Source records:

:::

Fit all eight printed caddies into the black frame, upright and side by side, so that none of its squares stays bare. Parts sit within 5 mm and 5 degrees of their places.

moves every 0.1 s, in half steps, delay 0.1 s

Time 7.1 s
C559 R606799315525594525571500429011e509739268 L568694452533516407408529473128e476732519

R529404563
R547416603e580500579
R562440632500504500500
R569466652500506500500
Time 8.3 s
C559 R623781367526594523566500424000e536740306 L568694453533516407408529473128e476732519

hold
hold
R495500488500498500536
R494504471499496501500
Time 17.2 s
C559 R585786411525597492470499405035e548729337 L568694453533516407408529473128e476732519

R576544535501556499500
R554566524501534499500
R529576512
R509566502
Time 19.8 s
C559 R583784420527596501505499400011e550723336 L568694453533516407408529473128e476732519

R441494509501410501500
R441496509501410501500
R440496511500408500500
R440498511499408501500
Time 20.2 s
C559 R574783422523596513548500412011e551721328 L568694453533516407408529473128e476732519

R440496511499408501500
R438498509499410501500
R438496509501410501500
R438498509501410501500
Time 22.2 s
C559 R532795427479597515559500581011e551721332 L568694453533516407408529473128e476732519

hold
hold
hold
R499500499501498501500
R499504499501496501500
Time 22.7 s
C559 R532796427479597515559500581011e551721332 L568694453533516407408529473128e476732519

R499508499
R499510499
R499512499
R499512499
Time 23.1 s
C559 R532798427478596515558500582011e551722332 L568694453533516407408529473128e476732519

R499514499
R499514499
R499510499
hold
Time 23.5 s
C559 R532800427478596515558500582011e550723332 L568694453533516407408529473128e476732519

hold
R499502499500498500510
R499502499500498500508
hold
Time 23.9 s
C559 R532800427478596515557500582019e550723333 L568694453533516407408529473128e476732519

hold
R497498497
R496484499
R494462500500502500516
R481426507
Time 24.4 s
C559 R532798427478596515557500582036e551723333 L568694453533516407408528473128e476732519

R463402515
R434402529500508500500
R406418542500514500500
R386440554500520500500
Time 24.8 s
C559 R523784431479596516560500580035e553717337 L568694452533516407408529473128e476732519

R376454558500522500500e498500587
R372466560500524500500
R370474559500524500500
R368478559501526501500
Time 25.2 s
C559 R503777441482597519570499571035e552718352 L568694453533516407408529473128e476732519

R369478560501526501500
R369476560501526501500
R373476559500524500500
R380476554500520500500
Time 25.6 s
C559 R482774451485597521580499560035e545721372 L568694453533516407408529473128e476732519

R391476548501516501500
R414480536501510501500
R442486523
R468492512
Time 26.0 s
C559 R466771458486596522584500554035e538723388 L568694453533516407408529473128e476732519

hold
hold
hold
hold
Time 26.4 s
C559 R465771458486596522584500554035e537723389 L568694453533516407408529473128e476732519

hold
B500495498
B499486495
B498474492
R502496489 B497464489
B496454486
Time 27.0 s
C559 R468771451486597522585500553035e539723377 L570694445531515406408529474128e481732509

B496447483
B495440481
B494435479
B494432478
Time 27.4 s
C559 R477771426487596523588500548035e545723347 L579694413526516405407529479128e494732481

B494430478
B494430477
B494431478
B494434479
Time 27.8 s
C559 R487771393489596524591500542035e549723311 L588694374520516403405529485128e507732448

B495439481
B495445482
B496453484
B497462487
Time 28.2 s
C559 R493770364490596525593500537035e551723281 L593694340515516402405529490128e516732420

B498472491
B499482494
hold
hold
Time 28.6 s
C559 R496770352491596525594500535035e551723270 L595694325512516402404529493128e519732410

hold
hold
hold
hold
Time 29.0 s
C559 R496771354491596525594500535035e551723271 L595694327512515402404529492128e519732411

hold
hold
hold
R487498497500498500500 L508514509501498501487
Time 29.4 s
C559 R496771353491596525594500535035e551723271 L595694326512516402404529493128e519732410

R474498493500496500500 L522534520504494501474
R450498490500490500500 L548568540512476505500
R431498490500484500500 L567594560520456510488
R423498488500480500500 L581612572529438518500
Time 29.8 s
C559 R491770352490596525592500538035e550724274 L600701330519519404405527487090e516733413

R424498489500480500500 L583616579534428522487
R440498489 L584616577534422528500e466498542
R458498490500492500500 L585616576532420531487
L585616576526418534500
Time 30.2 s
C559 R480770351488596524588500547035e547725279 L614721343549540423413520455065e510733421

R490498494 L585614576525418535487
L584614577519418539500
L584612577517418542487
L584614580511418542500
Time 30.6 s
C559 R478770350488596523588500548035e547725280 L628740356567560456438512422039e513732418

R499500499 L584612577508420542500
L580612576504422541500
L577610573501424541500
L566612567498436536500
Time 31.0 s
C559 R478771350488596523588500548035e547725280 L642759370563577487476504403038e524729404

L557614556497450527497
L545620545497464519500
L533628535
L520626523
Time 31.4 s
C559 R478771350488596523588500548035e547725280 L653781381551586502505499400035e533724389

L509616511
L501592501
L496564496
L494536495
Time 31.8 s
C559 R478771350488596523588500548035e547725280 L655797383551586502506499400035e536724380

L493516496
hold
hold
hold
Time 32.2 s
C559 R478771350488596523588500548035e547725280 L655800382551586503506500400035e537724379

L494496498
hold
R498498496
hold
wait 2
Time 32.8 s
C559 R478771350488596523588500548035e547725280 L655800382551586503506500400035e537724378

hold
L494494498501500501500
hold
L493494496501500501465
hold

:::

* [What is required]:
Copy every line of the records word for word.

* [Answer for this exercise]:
Fit all eight printed caddies into the black frame, upright and side by side, so that none of its squares stays bare. Parts sit within 5 mm and 5 degrees of their places.

moves every 0.1 s, in half steps, delay 0.1 s

Time 7.1 s
C559 R606799315525594525571500429011e509739268 L568694452533516407408529473128e476732519

R529404563
R547416603e580500579
R562440632500504500500
R569466652500506500500
Time 8.3 s
C559 R623781367526594523566500424000e536740306 L568694453533516407408529473128e476732519

hold
hold
R495500488500498500536
R494504471499496501500
Time 17.2 s
C559 R585786411525597492470499405035e548729337 L568694453533516407408529473128e476732519

R576544535501556499500
R554566524501534499500
R529576512
R509566502
Time 19.8 s
C559 R583784420527596501505499400011e550723336 L568694453533516407408529473128e476732519

R441494509501410501500
R441496509501410501500
R440496511500408500500
R440498511499408501500
Time 20.2 s
C559 R574783422523596513548500412011e551721328 L568694453533516407408529473128e476732519

R440496511499408501500
R438498509499410501500
R438496509501410501500
R438498509501410501500
Time 22.2 s
C559 R532795427479597515559500581011e551721332 L568694453533516407408529473128e476732519

hold
hold
hold
R499500499501498501500
R499504499501496501500
Time 22.7 s
C559 R532796427479597515559500581011e551721332 L568694453533516407408529473128e476732519

R499508499
R499510499
R499512499
R499512499
Time 23.1 s
C559 R532798427478596515558500582011e551722332 L568694453533516407408529473128e476732519

R499514499
R499514499
R499510499
hold
Time 23.5 s
C559 R532800427478596515558500582011e550723332 L568694453533516407408529473128e476732519

hold
R499502499500498500510
R499502499500498500508
hold
Time 23.9 s
C559 R532800427478596515557500582019e550723333 L568694453533516407408529473128e476732519

hold
R497498497
R496484499
R494462500500502500516
R481426507
Time 24.4 s
C559 R532798427478596515557500582036e551723333 L568694453533516407408528473128e476732519

R463402515
R434402529500508500500
R406418542500514500500
R386440554500520500500
Time 24.8 s
C559 R523784431479596516560500580035e553717337 L568694452533516407408529473128e476732519

R376454558500522500500e498500587
R372466560500524500500
R370474559500524500500
R368478559501526501500
Time 25.2 s
C559 R503777441482597519570499571035e552718352 L568694453533516407408529473128e476732519

R369478560501526501500
R369476560501526501500
R373476559500524500500
R380476554500520500500
Time 25.6 s
C559 R482774451485597521580499560035e545721372 L568694453533516407408529473128e476732519

R391476548501516501500
R414480536501510501500
R442486523
R468492512
Time 26.0 s
C559 R466771458486596522584500554035e538723388 L568694453533516407408529473128e476732519

hold
hold
hold
hold
Time 26.4 s
C559 R465771458486596522584500554035e537723389 L568694453533516407408529473128e476732519

hold
B500495498
B499486495
B498474492
R502496489 B497464489
B496454486
Time 27.0 s
C559 R468771451486597522585500553035e539723377 L570694445531515406408529474128e481732509

B496447483
B495440481
B494435479
B494432478
Time 27.4 s
C559 R477771426487596523588500548035e545723347 L579694413526516405407529479128e494732481

B494430478
B494430477
B494431478
B494434479
Time 27.8 s
C559 R487771393489596524591500542035e549723311 L588694374520516403405529485128e507732448

B495439481
B495445482
B496453484
B497462487
Time 28.2 s
C559 R493770364490596525593500537035e551723281 L593694340515516402405529490128e516732420

B498472491
B499482494
hold
hold
Time 28.6 s
C559 R496770352491596525594500535035e551723270 L595694325512516402404529493128e519732410

hold
hold
hold
hold
Time 29.0 s
C559 R496771354491596525594500535035e551723271 L595694327512515402404529492128e519732411

hold
hold
hold
R487498497500498500500 L508514509501498501487
Time 29.4 s
C559 R496771353491596525594500535035e551723271 L595694326512516402404529493128e519732410

R474498493500496500500 L522534520504494501474
R450498490500490500500 L548568540512476505500
R431498490500484500500 L567594560520456510488
R423498488500480500500 L581612572529438518500
Time 29.8 s
C559 R491770352490596525592500538035e550724274 L600701330519519404405527487090e516733413

R424498489500480500500 L583616579534428522487
R440498489 L584616577534422528500e466498542
R458498490500492500500 L585616576532420531487
L585616576526418534500
Time 30.2 s
C559 R480770351488596524588500547035e547725279 L614721343549540423413520455065e510733421

R490498494 L585614576525418535487
L584614577519418539500
L584612577517418542487
L584614580511418542500
Time 30.6 s
C559 R478770350488596523588500548035e547725280 L628740356567560456438512422039e513732418

R499500499 L584612577508420542500
L580612576504422541500
L577610573501424541500
L566612567498436536500
Time 31.0 s
C559 R478771350488596523588500548035e547725280 L642759370563577487476504403038e524729404

L557614556497450527497
L545620545497464519500
L533628535
L520626523
Time 31.4 s
C559 R478771350488596523588500548035e547725280 L653781381551586502505499400035e533724389

L509616511
L501592501
L496564496
L494536495
Time 31.8 s
C559 R478771350488596523588500548035e547725280 L655797383551586502506499400035e536724380

L493516496
hold
hold
hold
Time 32.2 s
C559 R478771350488596523588500548035e547725280 L655800382551586503506500400035e537724379

L494496498
hold
R498498496
hold
wait 2
Time 32.8 s
C559 R478771350488596523588500548035e547725280 L655800382551586503506500400035e537724378

hold
L494494498501500501500
hold
L493494496501500501465
hold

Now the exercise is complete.